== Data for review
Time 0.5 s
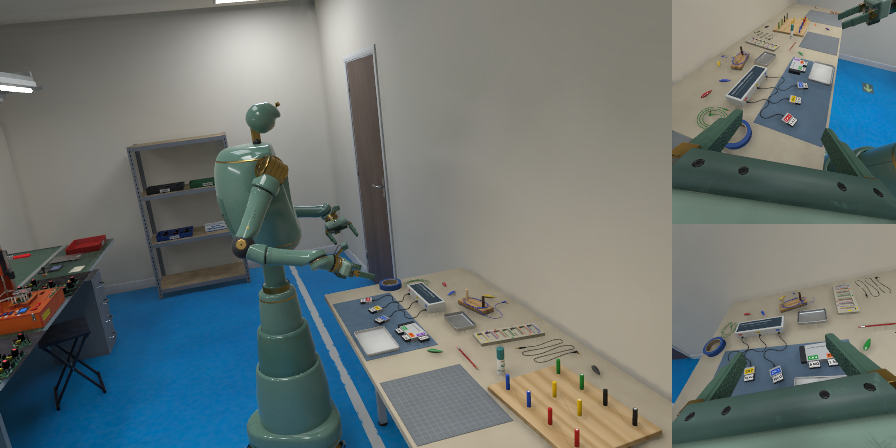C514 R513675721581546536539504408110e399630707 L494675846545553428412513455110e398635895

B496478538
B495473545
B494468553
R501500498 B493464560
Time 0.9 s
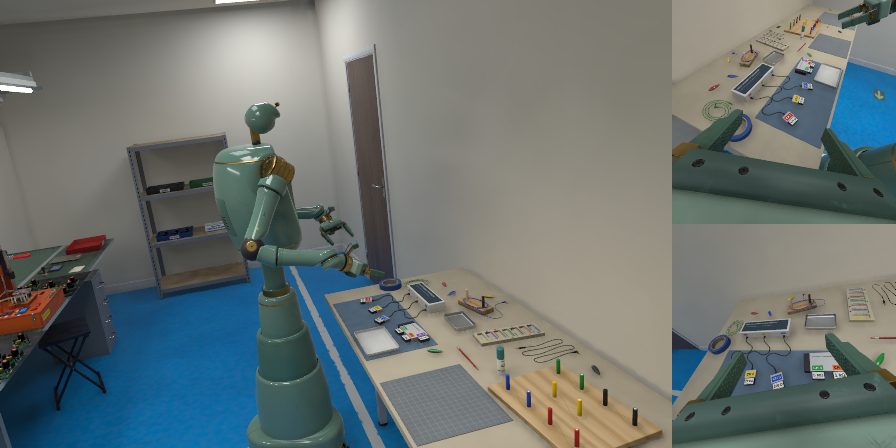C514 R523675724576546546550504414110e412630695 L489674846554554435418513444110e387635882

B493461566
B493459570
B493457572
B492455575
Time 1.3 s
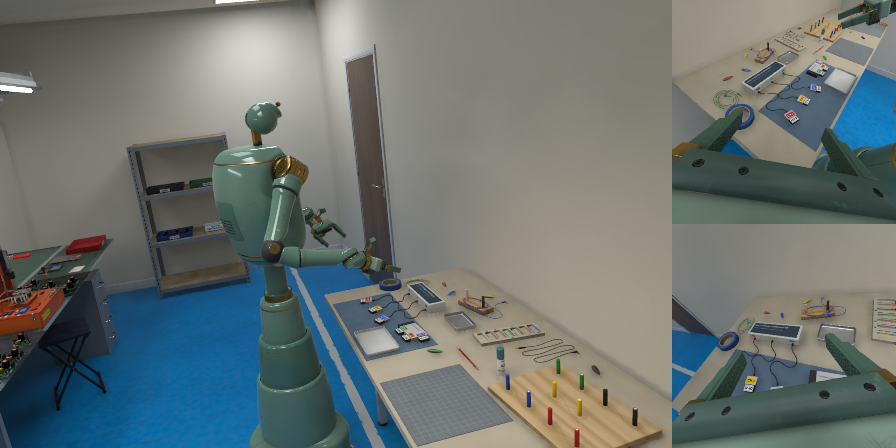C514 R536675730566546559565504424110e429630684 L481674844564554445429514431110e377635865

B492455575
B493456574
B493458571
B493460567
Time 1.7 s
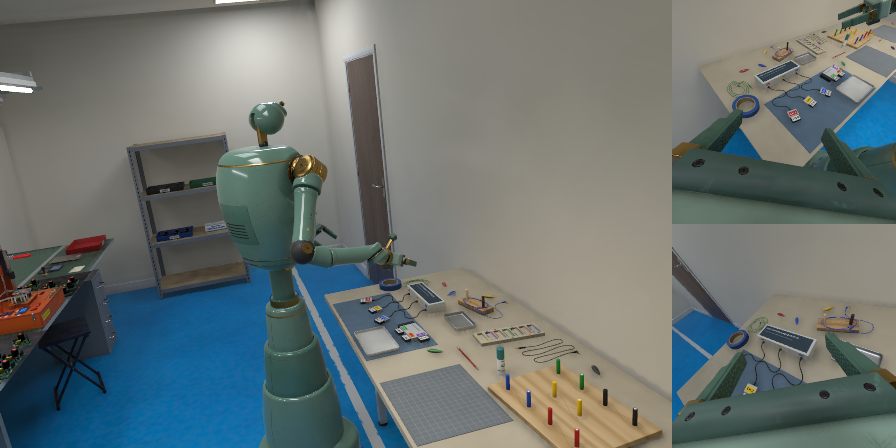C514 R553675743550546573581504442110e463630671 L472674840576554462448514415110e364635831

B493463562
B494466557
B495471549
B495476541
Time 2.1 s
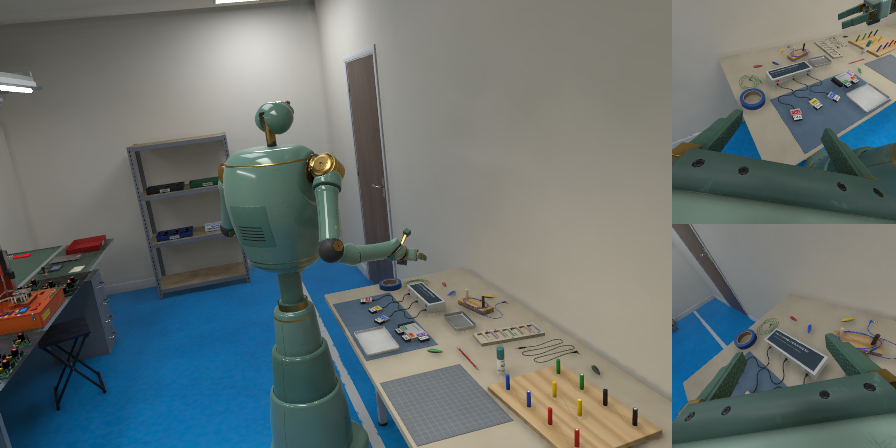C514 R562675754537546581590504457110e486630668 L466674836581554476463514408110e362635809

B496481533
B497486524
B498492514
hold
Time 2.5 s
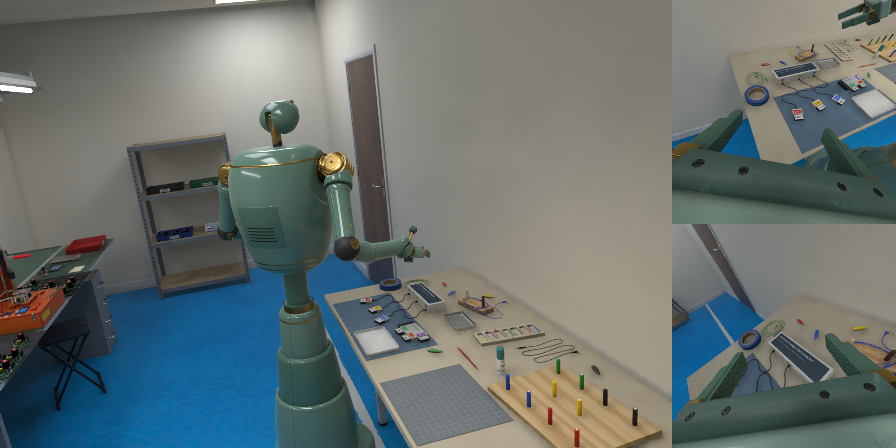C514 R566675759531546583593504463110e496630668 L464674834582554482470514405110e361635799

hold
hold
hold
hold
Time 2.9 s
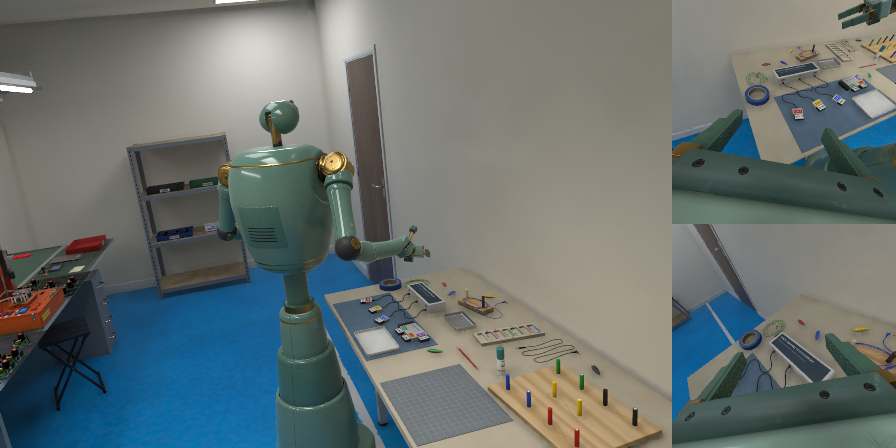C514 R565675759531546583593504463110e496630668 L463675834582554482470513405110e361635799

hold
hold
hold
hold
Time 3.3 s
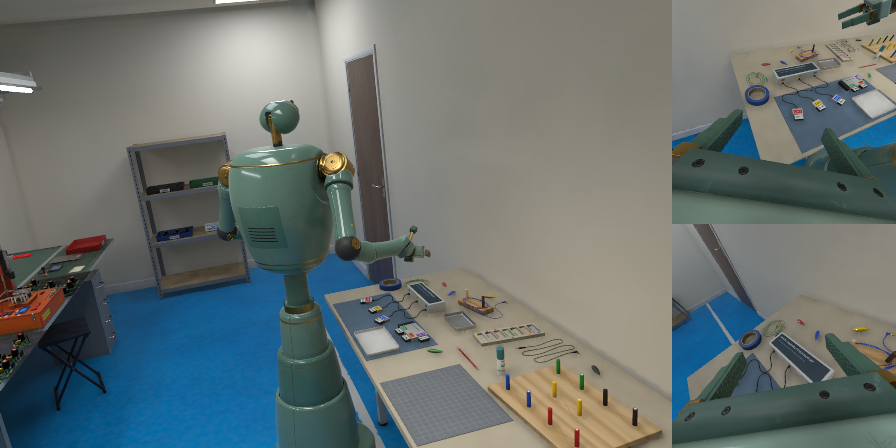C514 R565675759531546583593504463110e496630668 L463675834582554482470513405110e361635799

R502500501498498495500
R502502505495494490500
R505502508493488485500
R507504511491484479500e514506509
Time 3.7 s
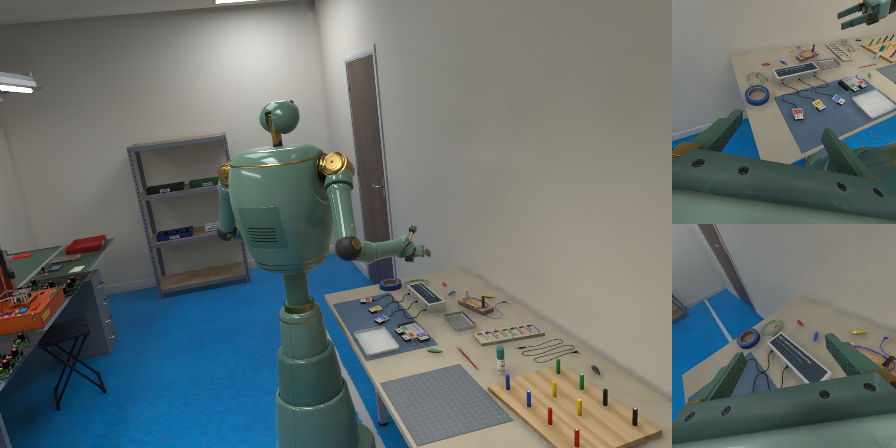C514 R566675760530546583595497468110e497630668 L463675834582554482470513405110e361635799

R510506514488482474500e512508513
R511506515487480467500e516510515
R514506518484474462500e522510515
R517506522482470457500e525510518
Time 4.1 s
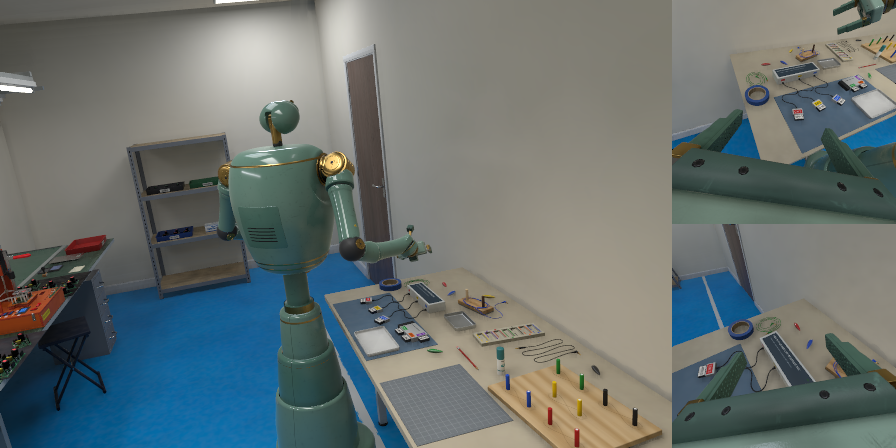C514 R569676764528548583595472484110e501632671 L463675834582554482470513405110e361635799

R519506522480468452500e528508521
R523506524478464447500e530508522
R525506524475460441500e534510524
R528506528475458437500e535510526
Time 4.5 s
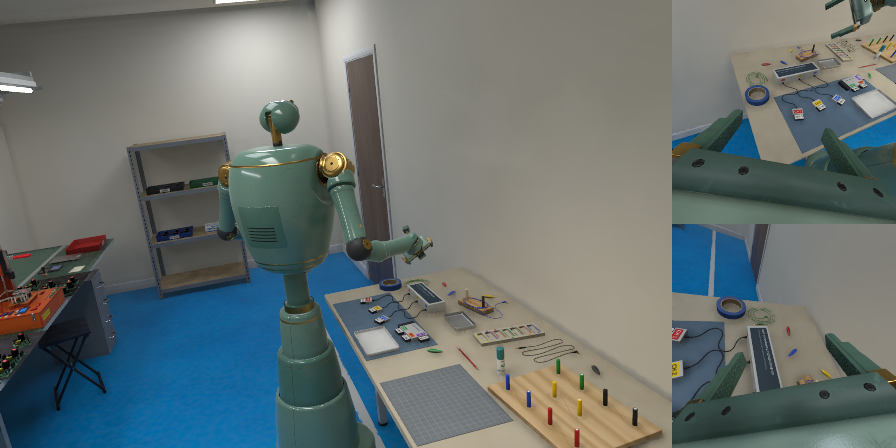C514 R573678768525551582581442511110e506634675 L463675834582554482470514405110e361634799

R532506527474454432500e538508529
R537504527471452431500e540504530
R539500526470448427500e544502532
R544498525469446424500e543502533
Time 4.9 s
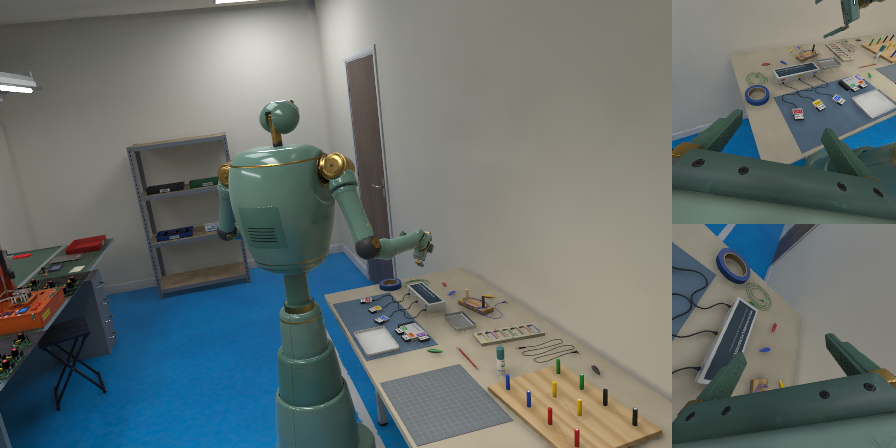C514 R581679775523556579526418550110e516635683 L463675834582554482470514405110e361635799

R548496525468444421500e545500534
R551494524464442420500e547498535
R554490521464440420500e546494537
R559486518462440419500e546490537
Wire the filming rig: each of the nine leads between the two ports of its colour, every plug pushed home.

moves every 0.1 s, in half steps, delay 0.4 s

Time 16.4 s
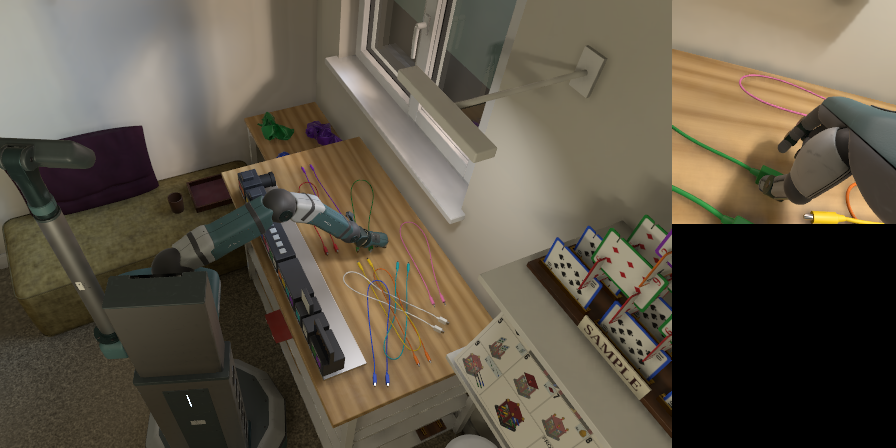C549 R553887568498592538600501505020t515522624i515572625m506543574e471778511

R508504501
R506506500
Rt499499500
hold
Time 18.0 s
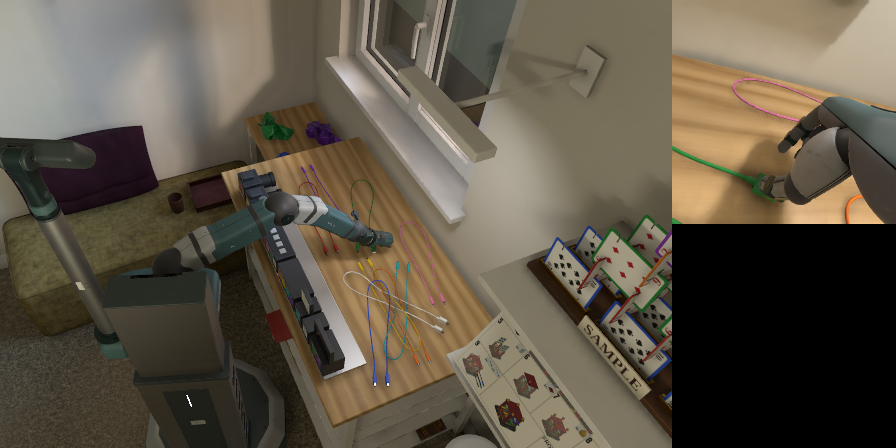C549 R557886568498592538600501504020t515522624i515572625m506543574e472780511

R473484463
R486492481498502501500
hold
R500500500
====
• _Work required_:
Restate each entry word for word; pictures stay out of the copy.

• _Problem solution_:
Time 0.5 s
C514 R513675721581546536539504408110e399630707 L494675846545553428412513455110e398635895

B496478538
B495473545
B494468553
R501500498 B493464560
Time 0.9 s
C514 R523675724576546546550504414110e412630695 L489674846554554435418513444110e387635882

B493461566
B493459570
B493457572
B492455575
Time 1.3 s
C514 R536675730566546559565504424110e429630684 L481674844564554445429514431110e377635865

B492455575
B493456574
B493458571
B493460567
Time 1.7 s
C514 R553675743550546573581504442110e463630671 L472674840576554462448514415110e364635831

B493463562
B494466557
B495471549
B495476541
Time 2.1 s
C514 R562675754537546581590504457110e486630668 L466674836581554476463514408110e362635809

B496481533
B497486524
B498492514
hold
Time 2.5 s
C514 R566675759531546583593504463110e496630668 L464674834582554482470514405110e361635799

hold
hold
hold
hold
Time 2.9 s
C514 R565675759531546583593504463110e496630668 L463675834582554482470513405110e361635799

hold
hold
hold
hold
Time 3.3 s
C514 R565675759531546583593504463110e496630668 L463675834582554482470513405110e361635799

R502500501498498495500
R502502505495494490500
R505502508493488485500
R507504511491484479500e514506509
Time 3.7 s
C514 R566675760530546583595497468110e497630668 L463675834582554482470513405110e361635799

R510506514488482474500e512508513
R511506515487480467500e516510515
R514506518484474462500e522510515
R517506522482470457500e525510518
Time 4.1 s
C514 R569676764528548583595472484110e501632671 L463675834582554482470513405110e361635799

R519506522480468452500e528508521
R523506524478464447500e530508522
R525506524475460441500e534510524
R528506528475458437500e535510526
Time 4.5 s
C514 R573678768525551582581442511110e506634675 L463675834582554482470514405110e361634799

R532506527474454432500e538508529
R537504527471452431500e540504530
R539500526470448427500e544502532
R544498525469446424500e543502533
Time 4.9 s
C514 R581679775523556579526418550110e516635683 L463675834582554482470514405110e361635799

R548496525468444421500e545500534
R551494524464442420500e547498535
R554490521464440420500e546494537
R559486518462440419500e546490537
Wire the filming rig: each of the nine leads between the two ports of its colour, every plug pushed home.

moves every 0.1 s, in half steps, delay 0.4 s

Time 16.4 s
C549 R553887568498592538600501505020t515522624i515572625m506543574e471778511

R508504501
R506506500
Rt499499500
hold
Time 18.0 s
C549 R557886568498592538600501504020t515522624i515572625m506543574e472780511

R473484463
R486492481498502501500
hold
R500500500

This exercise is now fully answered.